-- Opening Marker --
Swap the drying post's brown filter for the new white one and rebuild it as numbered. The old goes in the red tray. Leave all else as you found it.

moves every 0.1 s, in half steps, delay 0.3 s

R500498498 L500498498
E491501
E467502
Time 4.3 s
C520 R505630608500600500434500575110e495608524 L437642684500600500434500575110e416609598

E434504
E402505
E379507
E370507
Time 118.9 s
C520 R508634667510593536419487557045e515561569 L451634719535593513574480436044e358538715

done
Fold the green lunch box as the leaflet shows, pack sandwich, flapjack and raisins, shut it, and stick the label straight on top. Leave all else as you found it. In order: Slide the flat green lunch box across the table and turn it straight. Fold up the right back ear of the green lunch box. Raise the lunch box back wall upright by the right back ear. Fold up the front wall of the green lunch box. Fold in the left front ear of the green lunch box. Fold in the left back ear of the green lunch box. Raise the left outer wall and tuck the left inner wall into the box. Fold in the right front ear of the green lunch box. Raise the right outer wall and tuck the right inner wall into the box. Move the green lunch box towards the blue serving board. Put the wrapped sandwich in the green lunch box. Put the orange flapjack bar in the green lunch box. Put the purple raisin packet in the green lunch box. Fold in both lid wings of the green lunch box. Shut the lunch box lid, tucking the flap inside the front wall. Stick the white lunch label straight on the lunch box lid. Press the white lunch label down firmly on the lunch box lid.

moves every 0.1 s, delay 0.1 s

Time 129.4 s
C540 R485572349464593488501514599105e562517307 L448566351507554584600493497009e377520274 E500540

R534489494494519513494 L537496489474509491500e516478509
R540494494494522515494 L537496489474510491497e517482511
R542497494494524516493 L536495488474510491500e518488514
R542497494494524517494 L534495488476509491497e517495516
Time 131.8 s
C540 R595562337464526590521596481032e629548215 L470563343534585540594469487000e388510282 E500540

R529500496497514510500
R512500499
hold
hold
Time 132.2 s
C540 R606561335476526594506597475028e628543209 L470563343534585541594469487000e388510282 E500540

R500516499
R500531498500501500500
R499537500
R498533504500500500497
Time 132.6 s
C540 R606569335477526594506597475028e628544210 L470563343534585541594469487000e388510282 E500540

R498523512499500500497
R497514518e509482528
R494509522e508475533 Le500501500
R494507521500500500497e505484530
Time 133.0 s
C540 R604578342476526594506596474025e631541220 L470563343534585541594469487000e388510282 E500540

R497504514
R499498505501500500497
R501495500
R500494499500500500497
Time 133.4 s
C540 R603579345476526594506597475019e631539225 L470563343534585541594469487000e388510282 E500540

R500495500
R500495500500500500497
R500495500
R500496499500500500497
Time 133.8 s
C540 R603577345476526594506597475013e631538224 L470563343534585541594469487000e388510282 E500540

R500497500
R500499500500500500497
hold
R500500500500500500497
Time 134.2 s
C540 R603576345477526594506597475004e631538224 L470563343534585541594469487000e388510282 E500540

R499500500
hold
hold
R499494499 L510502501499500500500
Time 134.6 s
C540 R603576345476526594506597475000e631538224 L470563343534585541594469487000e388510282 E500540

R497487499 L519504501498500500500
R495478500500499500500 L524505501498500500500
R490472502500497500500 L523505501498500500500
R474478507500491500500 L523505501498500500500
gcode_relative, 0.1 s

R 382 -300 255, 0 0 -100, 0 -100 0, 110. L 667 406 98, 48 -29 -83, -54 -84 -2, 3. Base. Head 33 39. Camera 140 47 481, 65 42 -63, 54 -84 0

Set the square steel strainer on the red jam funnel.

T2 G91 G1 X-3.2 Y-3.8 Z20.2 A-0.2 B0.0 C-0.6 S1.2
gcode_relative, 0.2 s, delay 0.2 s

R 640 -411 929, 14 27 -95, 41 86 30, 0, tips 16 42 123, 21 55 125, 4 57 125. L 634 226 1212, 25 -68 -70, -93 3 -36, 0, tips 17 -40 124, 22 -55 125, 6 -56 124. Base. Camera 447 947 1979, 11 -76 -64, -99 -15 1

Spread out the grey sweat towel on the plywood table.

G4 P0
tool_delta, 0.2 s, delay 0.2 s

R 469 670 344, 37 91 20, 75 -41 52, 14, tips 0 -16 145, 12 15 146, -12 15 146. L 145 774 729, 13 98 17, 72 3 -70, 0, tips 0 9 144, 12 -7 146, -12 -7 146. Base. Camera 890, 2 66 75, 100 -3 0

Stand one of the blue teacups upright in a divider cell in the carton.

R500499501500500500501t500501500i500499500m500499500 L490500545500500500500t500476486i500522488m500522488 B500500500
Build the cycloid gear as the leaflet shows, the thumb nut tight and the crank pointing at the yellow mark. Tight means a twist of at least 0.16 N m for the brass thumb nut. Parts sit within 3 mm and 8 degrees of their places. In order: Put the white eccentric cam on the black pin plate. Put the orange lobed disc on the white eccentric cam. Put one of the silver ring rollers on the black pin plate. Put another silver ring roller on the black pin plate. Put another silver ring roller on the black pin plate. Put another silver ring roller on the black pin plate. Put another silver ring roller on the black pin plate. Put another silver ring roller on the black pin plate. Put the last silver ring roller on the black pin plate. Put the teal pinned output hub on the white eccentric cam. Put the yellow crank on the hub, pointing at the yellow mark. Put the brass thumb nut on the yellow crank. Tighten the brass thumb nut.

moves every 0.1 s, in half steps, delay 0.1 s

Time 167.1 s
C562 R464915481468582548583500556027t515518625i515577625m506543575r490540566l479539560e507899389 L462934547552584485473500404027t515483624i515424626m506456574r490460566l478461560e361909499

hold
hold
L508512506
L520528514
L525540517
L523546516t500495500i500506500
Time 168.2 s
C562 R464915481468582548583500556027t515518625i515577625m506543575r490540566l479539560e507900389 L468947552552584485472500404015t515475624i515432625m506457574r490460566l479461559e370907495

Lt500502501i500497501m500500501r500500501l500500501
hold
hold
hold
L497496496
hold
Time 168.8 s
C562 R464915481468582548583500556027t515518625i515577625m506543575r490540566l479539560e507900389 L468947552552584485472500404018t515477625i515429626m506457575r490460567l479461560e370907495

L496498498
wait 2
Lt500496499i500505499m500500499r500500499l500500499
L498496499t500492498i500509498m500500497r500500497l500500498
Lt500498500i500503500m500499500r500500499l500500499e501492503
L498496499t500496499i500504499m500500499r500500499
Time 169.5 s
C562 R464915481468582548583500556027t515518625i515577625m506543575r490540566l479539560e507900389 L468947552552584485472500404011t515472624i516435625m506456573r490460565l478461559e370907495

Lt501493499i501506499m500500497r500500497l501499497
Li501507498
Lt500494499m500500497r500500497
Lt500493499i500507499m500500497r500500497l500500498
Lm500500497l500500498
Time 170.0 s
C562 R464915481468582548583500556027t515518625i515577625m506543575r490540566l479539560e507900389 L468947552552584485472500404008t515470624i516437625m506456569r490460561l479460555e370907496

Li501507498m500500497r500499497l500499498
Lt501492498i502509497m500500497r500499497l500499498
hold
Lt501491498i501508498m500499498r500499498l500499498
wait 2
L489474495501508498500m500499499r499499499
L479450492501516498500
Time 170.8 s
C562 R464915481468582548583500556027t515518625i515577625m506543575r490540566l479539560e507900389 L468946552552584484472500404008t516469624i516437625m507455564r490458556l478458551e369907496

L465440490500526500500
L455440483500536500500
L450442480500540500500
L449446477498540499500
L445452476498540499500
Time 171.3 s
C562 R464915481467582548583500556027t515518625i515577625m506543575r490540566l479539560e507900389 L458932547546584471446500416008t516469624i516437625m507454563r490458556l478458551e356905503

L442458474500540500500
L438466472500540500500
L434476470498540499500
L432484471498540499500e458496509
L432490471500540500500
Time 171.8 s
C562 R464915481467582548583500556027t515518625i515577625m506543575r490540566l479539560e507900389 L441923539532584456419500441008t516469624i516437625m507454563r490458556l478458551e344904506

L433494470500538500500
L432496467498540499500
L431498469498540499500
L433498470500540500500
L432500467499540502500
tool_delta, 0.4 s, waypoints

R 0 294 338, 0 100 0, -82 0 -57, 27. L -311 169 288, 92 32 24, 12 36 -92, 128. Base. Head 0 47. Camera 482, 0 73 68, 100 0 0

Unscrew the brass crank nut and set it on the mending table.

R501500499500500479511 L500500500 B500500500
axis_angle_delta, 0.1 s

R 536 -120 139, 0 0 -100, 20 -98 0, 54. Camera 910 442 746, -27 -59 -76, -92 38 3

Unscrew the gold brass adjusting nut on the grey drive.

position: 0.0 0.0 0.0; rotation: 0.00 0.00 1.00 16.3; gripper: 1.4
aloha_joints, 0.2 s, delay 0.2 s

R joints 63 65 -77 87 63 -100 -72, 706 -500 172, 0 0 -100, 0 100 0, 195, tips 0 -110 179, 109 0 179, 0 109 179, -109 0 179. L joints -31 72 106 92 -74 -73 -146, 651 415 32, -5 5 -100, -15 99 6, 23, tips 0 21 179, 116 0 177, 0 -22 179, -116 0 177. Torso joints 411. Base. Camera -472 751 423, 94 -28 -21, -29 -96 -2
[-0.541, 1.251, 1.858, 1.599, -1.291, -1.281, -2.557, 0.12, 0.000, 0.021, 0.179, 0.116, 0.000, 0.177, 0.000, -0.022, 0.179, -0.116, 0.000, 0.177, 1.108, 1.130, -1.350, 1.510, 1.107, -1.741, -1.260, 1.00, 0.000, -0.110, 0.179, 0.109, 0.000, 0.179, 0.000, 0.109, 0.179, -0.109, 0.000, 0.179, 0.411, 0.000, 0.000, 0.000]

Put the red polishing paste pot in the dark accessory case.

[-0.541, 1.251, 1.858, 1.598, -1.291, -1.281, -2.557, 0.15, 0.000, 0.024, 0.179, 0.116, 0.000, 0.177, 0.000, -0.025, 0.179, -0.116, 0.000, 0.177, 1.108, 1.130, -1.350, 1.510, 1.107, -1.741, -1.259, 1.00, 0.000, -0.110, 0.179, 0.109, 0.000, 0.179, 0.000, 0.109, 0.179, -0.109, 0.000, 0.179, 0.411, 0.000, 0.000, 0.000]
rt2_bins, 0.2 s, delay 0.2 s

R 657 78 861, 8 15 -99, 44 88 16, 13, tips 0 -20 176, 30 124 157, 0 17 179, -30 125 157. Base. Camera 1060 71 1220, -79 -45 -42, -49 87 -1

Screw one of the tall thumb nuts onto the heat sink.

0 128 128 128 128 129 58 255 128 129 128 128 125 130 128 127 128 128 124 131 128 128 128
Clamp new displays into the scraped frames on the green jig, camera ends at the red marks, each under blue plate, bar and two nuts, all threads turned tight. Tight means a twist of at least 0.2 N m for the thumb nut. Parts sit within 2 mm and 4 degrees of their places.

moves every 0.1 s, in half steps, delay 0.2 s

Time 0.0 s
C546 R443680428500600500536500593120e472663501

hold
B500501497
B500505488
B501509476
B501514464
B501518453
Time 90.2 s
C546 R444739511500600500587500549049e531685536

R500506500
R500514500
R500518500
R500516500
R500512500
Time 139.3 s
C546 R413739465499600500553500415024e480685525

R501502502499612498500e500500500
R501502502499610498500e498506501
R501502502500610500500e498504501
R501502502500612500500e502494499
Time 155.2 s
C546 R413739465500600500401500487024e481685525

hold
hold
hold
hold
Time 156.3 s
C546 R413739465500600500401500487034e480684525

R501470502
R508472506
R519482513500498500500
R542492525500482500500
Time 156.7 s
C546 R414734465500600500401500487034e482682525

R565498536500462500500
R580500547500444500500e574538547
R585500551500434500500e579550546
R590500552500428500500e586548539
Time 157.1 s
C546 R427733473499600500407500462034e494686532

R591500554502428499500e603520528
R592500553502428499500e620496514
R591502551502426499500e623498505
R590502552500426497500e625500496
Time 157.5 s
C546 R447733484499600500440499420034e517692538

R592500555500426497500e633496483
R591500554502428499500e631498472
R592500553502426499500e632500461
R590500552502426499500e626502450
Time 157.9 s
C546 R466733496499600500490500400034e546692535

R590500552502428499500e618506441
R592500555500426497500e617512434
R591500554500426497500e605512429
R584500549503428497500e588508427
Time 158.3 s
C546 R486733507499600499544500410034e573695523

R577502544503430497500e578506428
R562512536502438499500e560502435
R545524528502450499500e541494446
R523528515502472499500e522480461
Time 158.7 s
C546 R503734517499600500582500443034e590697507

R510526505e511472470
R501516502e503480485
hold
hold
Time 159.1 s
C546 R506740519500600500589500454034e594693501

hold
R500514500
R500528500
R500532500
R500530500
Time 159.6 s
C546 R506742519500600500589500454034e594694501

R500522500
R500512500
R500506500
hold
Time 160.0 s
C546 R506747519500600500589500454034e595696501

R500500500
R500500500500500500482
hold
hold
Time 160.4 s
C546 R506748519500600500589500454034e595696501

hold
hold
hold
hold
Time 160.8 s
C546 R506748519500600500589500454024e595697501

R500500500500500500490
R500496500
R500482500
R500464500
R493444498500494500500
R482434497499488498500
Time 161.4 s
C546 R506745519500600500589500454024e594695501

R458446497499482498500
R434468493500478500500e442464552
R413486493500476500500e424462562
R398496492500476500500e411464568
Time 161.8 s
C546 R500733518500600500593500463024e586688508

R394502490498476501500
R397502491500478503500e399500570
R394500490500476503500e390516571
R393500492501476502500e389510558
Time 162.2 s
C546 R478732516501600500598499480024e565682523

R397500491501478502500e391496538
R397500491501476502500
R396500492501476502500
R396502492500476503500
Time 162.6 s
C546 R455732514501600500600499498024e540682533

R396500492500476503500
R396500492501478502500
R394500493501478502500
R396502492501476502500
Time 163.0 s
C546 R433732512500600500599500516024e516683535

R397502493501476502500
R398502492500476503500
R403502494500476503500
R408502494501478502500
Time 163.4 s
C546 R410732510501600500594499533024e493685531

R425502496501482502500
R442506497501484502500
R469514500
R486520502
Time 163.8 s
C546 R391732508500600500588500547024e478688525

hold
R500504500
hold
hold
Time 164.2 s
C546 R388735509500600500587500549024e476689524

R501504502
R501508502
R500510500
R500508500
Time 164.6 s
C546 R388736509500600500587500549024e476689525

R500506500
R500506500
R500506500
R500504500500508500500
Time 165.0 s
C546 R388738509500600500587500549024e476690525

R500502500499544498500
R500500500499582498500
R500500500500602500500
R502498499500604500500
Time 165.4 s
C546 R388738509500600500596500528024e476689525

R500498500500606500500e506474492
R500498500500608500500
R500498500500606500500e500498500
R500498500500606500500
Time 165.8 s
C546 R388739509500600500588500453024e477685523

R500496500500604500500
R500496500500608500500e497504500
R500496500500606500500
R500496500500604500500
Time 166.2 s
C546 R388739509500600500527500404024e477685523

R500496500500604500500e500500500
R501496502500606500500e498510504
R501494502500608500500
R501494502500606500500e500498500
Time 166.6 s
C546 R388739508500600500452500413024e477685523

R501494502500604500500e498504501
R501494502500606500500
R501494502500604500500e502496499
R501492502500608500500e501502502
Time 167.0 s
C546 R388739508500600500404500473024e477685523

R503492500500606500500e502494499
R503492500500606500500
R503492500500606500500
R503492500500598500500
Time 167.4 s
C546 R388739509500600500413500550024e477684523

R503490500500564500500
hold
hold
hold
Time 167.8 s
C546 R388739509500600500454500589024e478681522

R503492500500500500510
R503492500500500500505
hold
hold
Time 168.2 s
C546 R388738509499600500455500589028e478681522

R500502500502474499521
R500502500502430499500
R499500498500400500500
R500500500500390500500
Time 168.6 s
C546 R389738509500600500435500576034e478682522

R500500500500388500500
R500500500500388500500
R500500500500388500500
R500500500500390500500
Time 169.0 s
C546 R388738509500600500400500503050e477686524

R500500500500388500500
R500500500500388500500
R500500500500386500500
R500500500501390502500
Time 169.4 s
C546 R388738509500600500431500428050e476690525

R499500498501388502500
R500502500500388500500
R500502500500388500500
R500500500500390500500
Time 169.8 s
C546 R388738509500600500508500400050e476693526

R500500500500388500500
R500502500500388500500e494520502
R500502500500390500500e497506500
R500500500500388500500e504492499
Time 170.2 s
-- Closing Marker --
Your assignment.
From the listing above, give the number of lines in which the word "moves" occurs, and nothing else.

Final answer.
4